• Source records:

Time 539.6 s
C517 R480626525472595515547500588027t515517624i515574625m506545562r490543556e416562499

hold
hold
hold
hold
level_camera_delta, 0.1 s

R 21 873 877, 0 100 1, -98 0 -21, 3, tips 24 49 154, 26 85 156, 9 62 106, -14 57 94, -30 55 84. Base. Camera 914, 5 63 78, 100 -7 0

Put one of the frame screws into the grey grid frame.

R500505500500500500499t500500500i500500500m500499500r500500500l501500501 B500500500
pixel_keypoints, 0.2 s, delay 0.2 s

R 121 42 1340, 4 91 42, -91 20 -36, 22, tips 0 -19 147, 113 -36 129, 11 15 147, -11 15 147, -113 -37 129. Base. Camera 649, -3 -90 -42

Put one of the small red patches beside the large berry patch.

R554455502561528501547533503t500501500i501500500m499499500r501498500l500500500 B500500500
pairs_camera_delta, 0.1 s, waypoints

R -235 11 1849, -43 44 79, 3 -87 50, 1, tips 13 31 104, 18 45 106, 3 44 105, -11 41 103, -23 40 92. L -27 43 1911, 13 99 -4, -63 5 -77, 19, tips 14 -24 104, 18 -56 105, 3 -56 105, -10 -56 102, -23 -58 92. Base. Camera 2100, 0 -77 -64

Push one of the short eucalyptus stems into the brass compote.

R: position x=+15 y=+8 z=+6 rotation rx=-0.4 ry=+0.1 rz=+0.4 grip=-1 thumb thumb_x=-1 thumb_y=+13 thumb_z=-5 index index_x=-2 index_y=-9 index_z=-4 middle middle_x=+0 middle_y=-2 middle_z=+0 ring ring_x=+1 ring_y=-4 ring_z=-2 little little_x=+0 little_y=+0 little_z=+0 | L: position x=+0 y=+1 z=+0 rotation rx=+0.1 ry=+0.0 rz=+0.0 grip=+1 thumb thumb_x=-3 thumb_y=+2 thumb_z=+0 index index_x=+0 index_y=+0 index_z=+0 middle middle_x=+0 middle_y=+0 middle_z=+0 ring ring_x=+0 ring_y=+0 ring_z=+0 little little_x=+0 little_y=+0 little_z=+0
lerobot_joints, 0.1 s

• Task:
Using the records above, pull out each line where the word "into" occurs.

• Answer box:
Put one of the frame screws into the grey grid frame.
Push one of the short eucalyptus stems into the brass compote.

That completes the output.